Although both are so-called second wines, they are actually derived from plots of vines, respectively, that are separate from those that go into the making of the Grand Vin. Comparing these 2 estates in the same outstanding vintage is fascinating, as although one is St Julien and the other Pauillac, they are located immediately adjacent to each other. I still can’t get over the excitement of driving north along the D2 highway and, having passed Leoville Las Cases on the right, one reaches the top of a hill and immediately sees the clos of Las Cases merging imperceptibly with Chateau Latour and, just yonder, Chateax Pichon Baron on the left facing Pichon Lalande on the right. from-st-julien-entering-pauillac

Both wines had a similar deep garnet red.
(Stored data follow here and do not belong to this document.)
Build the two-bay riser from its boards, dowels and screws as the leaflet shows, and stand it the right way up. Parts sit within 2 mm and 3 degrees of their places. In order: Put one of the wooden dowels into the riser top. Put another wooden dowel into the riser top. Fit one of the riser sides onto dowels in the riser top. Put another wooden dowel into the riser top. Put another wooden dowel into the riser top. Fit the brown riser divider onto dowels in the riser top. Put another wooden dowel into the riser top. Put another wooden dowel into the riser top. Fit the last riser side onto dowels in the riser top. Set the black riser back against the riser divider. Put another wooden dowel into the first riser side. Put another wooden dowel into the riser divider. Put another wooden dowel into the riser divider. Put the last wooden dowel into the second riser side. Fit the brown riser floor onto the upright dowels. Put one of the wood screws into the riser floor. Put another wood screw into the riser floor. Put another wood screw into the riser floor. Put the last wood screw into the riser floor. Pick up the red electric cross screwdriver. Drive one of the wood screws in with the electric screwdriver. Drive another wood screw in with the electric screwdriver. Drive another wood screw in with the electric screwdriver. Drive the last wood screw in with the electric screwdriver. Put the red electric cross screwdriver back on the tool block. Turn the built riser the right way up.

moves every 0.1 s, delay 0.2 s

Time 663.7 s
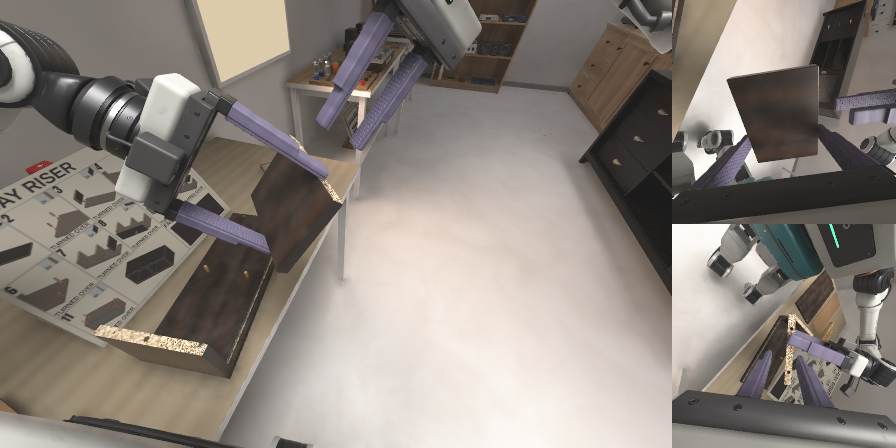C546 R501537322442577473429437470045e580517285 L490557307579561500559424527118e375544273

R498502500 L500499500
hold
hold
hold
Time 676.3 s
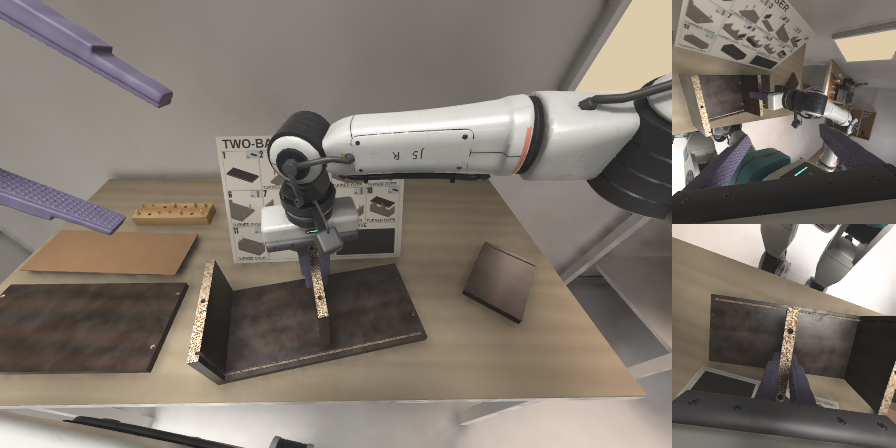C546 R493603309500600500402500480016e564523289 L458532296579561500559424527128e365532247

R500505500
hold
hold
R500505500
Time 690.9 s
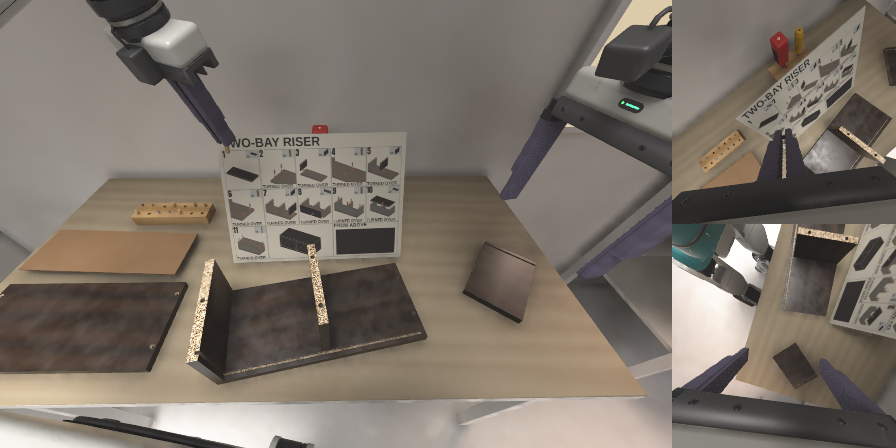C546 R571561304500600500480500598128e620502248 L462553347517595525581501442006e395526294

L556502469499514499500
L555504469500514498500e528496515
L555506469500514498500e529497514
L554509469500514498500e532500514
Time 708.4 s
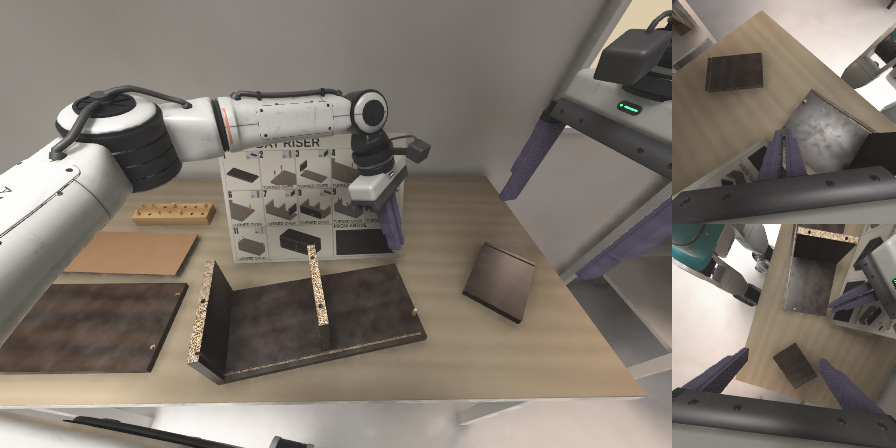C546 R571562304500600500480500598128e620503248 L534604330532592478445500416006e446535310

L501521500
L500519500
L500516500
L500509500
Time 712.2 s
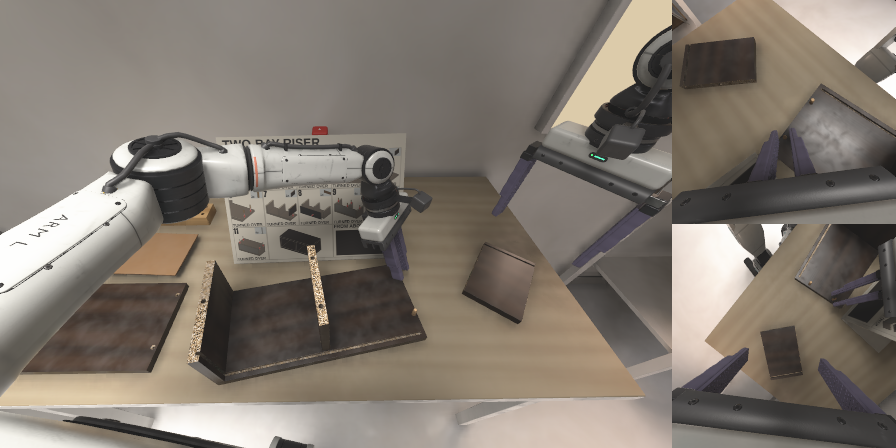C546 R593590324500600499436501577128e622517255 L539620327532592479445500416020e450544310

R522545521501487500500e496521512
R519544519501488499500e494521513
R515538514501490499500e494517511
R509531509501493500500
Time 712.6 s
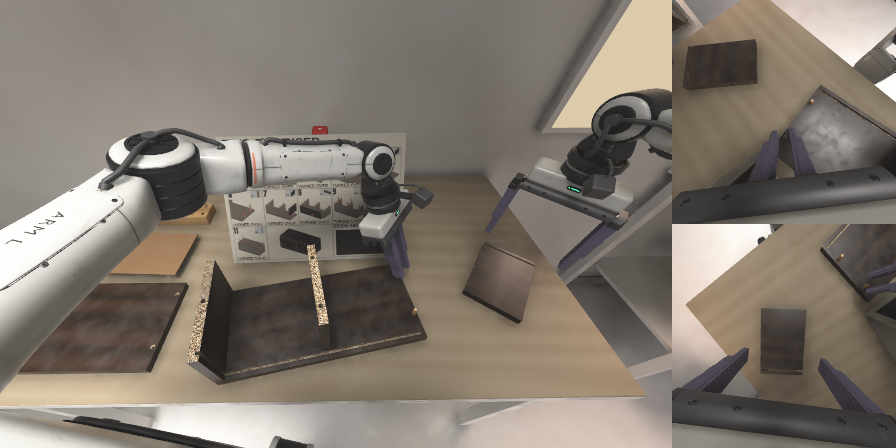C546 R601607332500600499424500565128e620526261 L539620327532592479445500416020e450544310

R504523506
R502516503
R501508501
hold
Similarly both wines were quite shut, but one can catch a whiff of intense, rich dark fruits lurking beneath, with the 2000 Les Forts de Latour (courtesy Kieron) possessing a more powerful and luxurious bouquet. On the palate, the 2000 Clos du Marquis initially seemed to have the upper hand: full, powerful, intense, good grip, refined sophisticated tannins, with a touch of graphite that’s typical of St Julien. On the other hand, the Les Forts was less intense, but broader and more expansive, though similarly full-bodied. As it sat in the glass, the Les Forts took on more weight, becoming huge, dense and intense, whereas the Clos du Marquis appeared more willing to relax and soften.

This simple tasting had provided an absolutely fascinating insight into the importance of terroir: although both wines did share some common characteristics due to their close proximity with each other, they still retained the individual stamp of St Julien and Pauillac. Obviously, these wines should be left alone for at least another 10 years; pity I have none of the Clos du Marquis left. Most fitting end to a wonderful evening.